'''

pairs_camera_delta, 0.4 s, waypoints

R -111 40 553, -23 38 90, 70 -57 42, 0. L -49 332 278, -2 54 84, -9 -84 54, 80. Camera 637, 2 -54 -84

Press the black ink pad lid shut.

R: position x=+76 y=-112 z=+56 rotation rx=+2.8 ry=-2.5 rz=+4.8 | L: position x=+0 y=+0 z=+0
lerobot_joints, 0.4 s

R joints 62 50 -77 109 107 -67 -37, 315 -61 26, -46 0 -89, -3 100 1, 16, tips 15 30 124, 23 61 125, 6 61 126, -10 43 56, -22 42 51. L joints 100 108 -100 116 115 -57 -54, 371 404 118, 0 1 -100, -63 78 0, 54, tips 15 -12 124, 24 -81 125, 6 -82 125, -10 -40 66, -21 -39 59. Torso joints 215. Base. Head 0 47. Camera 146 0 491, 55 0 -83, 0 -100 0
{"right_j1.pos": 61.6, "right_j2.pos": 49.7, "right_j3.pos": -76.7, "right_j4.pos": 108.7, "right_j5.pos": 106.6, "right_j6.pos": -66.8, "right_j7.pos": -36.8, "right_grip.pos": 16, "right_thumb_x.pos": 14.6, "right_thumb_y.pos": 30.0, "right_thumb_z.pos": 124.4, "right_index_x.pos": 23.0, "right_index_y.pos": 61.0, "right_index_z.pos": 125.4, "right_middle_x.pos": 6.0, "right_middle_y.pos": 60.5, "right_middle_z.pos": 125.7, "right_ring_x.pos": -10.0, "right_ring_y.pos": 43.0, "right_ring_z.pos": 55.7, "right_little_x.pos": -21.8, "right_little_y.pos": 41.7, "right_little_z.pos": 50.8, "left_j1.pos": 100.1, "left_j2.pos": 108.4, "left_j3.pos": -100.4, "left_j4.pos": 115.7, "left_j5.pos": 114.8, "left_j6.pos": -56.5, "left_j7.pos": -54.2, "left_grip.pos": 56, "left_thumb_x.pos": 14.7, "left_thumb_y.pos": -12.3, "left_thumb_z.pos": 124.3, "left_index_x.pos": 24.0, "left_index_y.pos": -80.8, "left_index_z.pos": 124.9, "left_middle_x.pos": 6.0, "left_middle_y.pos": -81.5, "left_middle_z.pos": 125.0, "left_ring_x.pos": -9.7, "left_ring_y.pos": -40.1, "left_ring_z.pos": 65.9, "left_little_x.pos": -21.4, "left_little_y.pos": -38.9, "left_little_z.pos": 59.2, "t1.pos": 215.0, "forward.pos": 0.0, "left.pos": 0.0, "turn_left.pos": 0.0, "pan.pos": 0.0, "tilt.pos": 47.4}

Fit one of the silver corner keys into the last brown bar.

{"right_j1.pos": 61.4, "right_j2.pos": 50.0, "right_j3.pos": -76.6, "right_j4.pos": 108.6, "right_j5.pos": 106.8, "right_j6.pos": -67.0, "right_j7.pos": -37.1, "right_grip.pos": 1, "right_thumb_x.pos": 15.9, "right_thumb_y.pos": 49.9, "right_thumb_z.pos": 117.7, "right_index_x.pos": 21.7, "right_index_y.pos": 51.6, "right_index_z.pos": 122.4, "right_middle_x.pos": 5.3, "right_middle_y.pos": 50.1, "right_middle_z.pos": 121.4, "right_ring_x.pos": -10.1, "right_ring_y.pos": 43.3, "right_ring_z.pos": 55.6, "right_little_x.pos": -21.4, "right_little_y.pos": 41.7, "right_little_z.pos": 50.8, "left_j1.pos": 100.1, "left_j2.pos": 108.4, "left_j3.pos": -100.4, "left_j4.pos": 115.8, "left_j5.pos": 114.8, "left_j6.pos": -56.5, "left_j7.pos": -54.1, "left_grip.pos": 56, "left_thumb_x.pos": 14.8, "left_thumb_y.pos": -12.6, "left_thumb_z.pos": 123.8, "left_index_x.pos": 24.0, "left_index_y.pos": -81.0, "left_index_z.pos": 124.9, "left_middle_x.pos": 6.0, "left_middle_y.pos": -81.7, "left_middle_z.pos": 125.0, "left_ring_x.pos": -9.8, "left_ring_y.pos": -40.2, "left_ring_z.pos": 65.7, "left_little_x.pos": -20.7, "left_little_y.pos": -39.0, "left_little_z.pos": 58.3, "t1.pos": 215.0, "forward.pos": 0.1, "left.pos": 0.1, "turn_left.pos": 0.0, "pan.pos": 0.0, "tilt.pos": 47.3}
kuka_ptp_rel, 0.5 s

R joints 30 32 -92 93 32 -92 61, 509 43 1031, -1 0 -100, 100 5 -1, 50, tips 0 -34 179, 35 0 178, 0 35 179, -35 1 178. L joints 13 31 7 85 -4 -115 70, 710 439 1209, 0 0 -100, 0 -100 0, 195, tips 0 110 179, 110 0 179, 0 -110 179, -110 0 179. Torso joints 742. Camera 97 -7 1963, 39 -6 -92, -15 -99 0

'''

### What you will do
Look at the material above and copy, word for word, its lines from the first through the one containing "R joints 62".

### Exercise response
pairs_camera_delta, 0.4 s, waypoints

R -111 40 553, -23 38 90, 70 -57 42, 0. L -49 332 278, -2 54 84, -9 -84 54, 80. Camera 637, 2 -54 -84

Press the black ink pad lid shut.

R: position x=+76 y=-112 z=+56 rotation rx=+2.8 ry=-2.5 rz=+4.8 | L: position x=+0 y=+0 z=+0
lerobot_joints, 0.4 s

R joints 62 50 -77 109 107 -67 -37, 315 -61 26, -46 0 -89, -3 100 1, 16, tips 15 30 124, 23 61 125, 6 61 126, -10 43 56, -22 42 51. L joints 100 108 -100 116 115 -57 -54, 371 404 118, 0 1 -100, -63 78 0, 54, tips 15 -12 124, 24 -81 125, 6 -82 125, -10 -40 66, -21 -39 59. Torso joints 215. Base. Head 0 47. Camera 146 0 491, 55 0 -83, 0 -100 0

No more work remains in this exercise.